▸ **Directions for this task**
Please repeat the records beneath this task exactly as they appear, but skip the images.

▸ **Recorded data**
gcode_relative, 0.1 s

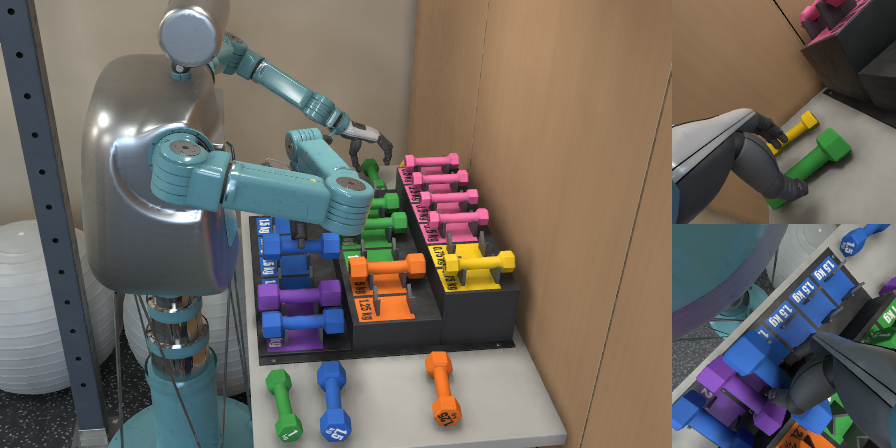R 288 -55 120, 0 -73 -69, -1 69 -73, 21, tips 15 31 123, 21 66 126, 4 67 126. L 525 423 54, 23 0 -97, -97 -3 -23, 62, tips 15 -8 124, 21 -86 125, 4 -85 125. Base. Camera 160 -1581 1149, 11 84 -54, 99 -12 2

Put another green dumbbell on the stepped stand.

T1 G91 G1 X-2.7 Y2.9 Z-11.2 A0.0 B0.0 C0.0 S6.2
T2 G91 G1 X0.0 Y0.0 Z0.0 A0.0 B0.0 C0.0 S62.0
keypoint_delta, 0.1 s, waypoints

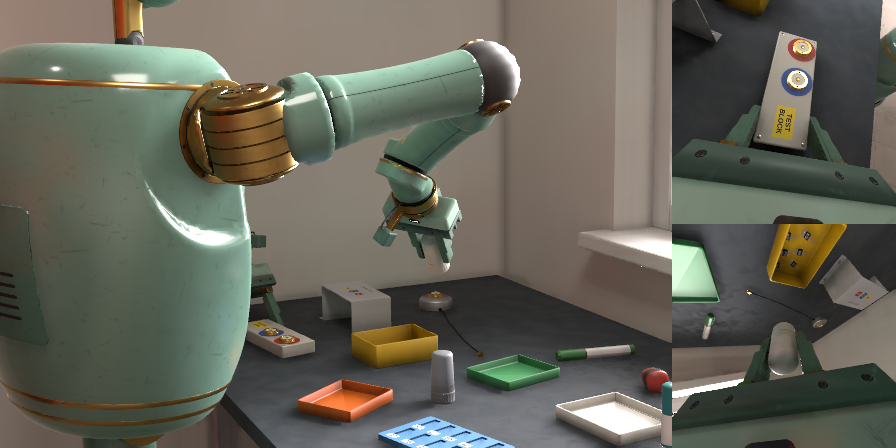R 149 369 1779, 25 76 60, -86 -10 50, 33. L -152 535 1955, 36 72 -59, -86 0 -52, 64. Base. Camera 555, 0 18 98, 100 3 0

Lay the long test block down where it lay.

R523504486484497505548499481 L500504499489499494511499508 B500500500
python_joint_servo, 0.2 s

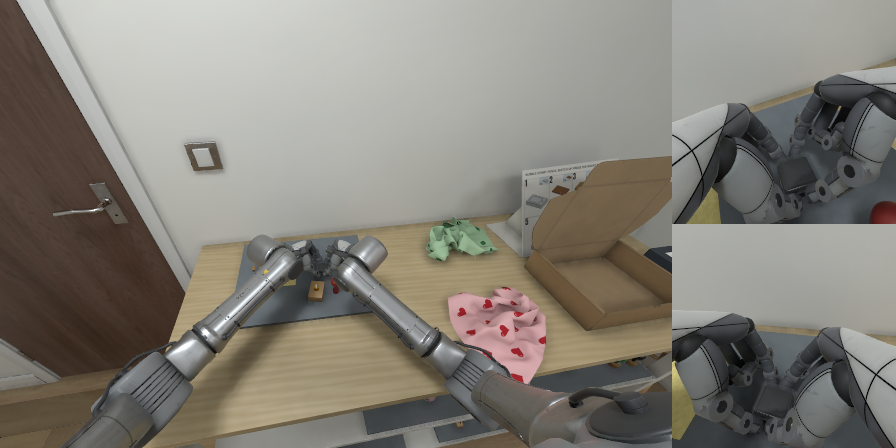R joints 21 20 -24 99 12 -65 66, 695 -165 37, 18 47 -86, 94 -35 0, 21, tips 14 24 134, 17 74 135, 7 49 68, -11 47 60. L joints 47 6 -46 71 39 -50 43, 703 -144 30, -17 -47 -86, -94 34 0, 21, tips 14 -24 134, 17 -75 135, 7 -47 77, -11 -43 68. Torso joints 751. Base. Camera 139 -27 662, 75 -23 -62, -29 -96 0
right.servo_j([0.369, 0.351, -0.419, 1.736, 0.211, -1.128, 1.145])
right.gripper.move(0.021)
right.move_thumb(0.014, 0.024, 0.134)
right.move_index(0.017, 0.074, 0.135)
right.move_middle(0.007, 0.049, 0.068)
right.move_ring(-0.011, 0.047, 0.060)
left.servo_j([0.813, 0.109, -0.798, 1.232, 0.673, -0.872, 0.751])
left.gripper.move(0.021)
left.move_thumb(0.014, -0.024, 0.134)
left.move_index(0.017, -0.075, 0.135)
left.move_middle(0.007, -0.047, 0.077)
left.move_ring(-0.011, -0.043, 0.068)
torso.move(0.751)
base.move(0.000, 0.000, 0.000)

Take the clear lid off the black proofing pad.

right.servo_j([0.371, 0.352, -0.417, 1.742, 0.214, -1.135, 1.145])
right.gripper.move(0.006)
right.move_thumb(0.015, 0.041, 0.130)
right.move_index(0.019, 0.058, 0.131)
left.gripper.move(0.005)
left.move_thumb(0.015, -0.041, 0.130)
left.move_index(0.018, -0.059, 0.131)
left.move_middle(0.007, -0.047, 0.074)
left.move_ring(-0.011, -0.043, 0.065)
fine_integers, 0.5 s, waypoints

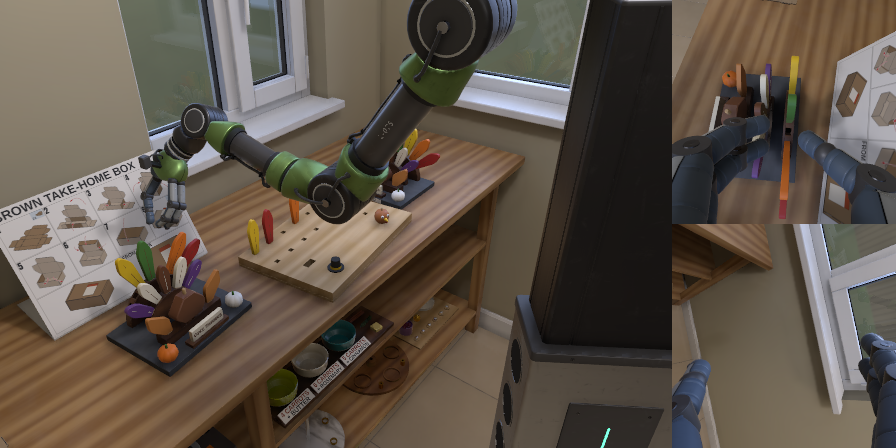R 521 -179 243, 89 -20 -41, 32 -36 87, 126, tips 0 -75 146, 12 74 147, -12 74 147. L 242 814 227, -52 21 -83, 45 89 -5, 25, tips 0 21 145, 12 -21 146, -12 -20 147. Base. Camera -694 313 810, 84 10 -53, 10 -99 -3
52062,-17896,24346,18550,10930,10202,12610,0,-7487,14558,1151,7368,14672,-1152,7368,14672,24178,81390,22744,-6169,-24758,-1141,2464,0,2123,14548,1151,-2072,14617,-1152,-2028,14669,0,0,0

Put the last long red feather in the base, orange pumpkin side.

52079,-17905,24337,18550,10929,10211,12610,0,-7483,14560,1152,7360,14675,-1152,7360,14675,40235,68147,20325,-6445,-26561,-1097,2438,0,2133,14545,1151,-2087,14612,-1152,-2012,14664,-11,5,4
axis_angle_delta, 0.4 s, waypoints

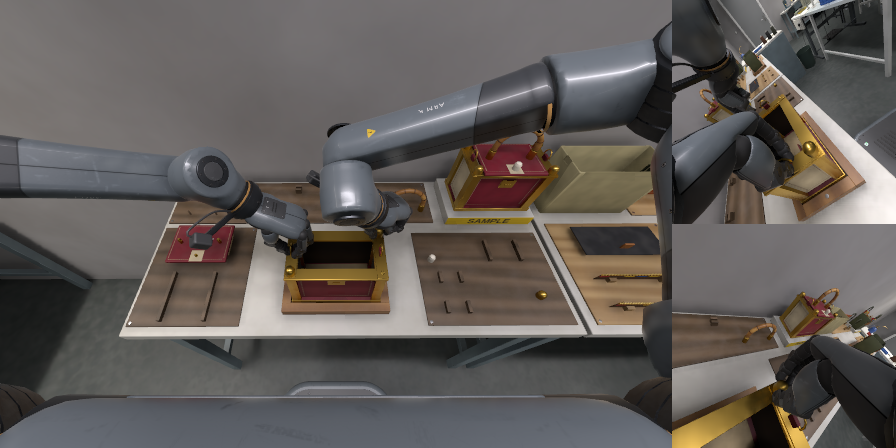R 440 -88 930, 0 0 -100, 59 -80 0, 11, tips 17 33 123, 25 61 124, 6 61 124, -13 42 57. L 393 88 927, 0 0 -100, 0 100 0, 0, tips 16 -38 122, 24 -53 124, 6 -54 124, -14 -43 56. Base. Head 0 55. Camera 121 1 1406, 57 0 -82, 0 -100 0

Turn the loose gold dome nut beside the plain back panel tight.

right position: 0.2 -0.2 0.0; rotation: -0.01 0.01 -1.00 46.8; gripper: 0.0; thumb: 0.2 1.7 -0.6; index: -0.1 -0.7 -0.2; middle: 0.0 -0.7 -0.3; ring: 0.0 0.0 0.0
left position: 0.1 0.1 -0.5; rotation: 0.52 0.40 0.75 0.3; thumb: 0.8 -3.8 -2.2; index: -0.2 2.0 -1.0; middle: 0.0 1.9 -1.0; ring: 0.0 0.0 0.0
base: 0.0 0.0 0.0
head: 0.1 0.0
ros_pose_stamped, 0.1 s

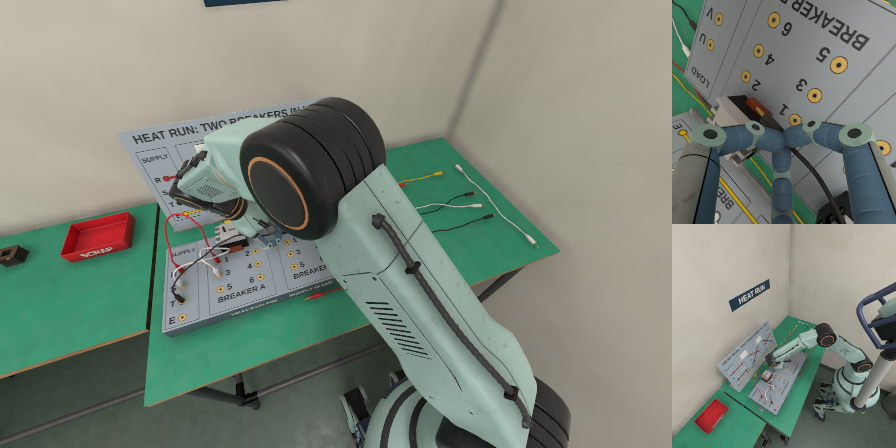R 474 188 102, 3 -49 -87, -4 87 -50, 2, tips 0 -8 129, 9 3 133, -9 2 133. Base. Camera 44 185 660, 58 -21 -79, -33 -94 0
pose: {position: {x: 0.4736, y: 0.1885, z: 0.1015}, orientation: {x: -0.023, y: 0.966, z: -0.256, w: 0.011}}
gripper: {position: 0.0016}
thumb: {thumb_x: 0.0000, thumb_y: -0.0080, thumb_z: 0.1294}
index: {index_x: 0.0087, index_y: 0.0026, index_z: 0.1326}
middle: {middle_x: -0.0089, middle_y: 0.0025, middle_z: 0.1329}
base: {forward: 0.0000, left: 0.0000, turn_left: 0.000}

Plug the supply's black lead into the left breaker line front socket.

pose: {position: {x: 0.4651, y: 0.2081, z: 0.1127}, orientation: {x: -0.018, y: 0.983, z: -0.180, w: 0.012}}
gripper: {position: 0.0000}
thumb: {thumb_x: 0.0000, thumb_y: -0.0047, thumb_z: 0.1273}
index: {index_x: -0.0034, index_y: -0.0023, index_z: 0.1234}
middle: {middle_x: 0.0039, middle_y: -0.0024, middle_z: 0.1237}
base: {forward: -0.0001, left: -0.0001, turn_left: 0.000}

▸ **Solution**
gcode_relative, 0.1 s

R 288 -55 120, 0 -73 -69, -1 69 -73, 21, tips 15 31 123, 21 66 126, 4 67 126. L 525 423 54, 23 0 -97, -97 -3 -23, 62, tips 15 -8 124, 21 -86 125, 4 -85 125. Base. Camera 160 -1581 1149, 11 84 -54, 99 -12 2

Put another green dumbbell on the stepped stand.

T1 G91 G1 X-2.7 Y2.9 Z-11.2 A0.0 B0.0 C0.0 S6.2
T2 G91 G1 X0.0 Y0.0 Z0.0 A0.0 B0.0 C0.0 S62.0
keypoint_delta, 0.1 s, waypoints

R 149 369 1779, 25 76 60, -86 -10 50, 33. L -152 535 1955, 36 72 -59, -86 0 -52, 64. Base. Camera 555, 0 18 98, 100 3 0

Lay the long test block down where it lay.

R523504486484497505548499481 L500504499489499494511499508 B500500500
python_joint_servo, 0.2 s

R joints 21 20 -24 99 12 -65 66, 695 -165 37, 18 47 -86, 94 -35 0, 21, tips 14 24 134, 17 74 135, 7 49 68, -11 47 60. L joints 47 6 -46 71 39 -50 43, 703 -144 30, -17 -47 -86, -94 34 0, 21, tips 14 -24 134, 17 -75 135, 7 -47 77, -11 -43 68. Torso joints 751. Base. Camera 139 -27 662, 75 -23 -62, -29 -96 0
right.servo_j([0.369, 0.351, -0.419, 1.736, 0.211, -1.128, 1.145])
right.gripper.move(0.021)
right.move_thumb(0.014, 0.024, 0.134)
right.move_index(0.017, 0.074, 0.135)
right.move_middle(0.007, 0.049, 0.068)
right.move_ring(-0.011, 0.047, 0.060)
left.servo_j([0.813, 0.109, -0.798, 1.232, 0.673, -0.872, 0.751])
left.gripper.move(0.021)
left.move_thumb(0.014, -0.024, 0.134)
left.move_index(0.017, -0.075, 0.135)
left.move_middle(0.007, -0.047, 0.077)
left.move_ring(-0.011, -0.043, 0.068)
torso.move(0.751)
base.move(0.000, 0.000, 0.000)

Take the clear lid off the black proofing pad.

right.servo_j([0.371, 0.352, -0.417, 1.742, 0.214, -1.135, 1.145])
right.gripper.move(0.006)
right.move_thumb(0.015, 0.041, 0.130)
right.move_index(0.019, 0.058, 0.131)
left.gripper.move(0.005)
left.move_thumb(0.015, -0.041, 0.130)
left.move_index(0.018, -0.059, 0.131)
left.move_middle(0.007, -0.047, 0.074)
left.move_ring(-0.011, -0.043, 0.065)
fine_integers, 0.5 s, waypoints

R 521 -179 243, 89 -20 -41, 32 -36 87, 126, tips 0 -75 146, 12 74 147, -12 74 147. L 242 814 227, -52 21 -83, 45 89 -5, 25, tips 0 21 145, 12 -21 146, -12 -20 147. Base. Camera -694 313 810, 84 10 -53, 10 -99 -3
52062,-17896,24346,18550,10930,10202,12610,0,-7487,14558,1151,7368,14672,-1152,7368,14672,24178,81390,22744,-6169,-24758,-1141,2464,0,2123,14548,1151,-2072,14617,-1152,-2028,14669,0,0,0

Put the last long red feather in the base, orange pumpkin side.

52079,-17905,24337,18550,10929,10211,12610,0,-7483,14560,1152,7360,14675,-1152,7360,14675,40235,68147,20325,-6445,-26561,-1097,2438,0,2133,14545,1151,-2087,14612,-1152,-2012,14664,-11,5,4
axis_angle_delta, 0.4 s, waypoints

R 440 -88 930, 0 0 -100, 59 -80 0, 11, tips 17 33 123, 25 61 124, 6 61 124, -13 42 57. L 393 88 927, 0 0 -100, 0 100 0, 0, tips 16 -38 122, 24 -53 124, 6 -54 124, -14 -43 56. Base. Head 0 55. Camera 121 1 1406, 57 0 -82, 0 -100 0

Turn the loose gold dome nut beside the plain back panel tight.

right position: 0.2 -0.2 0.0; rotation: -0.01 0.01 -1.00 46.8; gripper: 0.0; thumb: 0.2 1.7 -0.6; index: -0.1 -0.7 -0.2; middle: 0.0 -0.7 -0.3; ring: 0.0 0.0 0.0
left position: 0.1 0.1 -0.5; rotation: 0.52 0.40 0.75 0.3; thumb: 0.8 -3.8 -2.2; index: -0.2 2.0 -1.0; middle: 0.0 1.9 -1.0; ring: 0.0 0.0 0.0
base: 0.0 0.0 0.0
head: 0.1 0.0
ros_pose_stamped, 0.1 s

R 474 188 102, 3 -49 -87, -4 87 -50, 2, tips 0 -8 129, 9 3 133, -9 2 133. Base. Camera 44 185 660, 58 -21 -79, -33 -94 0
pose: {position: {x: 0.4736, y: 0.1885, z: 0.1015}, orientation: {x: -0.023, y: 0.966, z: -0.256, w: 0.011}}
gripper: {position: 0.0016}
thumb: {thumb_x: 0.0000, thumb_y: -0.0080, thumb_z: 0.1294}
index: {index_x: 0.0087, index_y: 0.0026, index_z: 0.1326}
middle: {middle_x: -0.0089, middle_y: 0.0025, middle_z: 0.1329}
base: {forward: 0.0000, left: 0.0000, turn_left: 0.000}

Plug the supply's black lead into the left breaker line front socket.

pose: {position: {x: 0.4651, y: 0.2081, z: 0.1127}, orientation: {x: -0.018, y: 0.983, z: -0.180, w: 0.012}}
gripper: {position: 0.0000}
thumb: {thumb_x: 0.0000, thumb_y: -0.0047, thumb_z: 0.1273}
index: {index_x: -0.0034, index_y: -0.0023, index_z: 0.1234}
middle: {middle_x: 0.0039, middle_y: -0.0024, middle_z: 0.1237}
base: {forward: -0.0001, left: -0.0001, turn_left: 0.000}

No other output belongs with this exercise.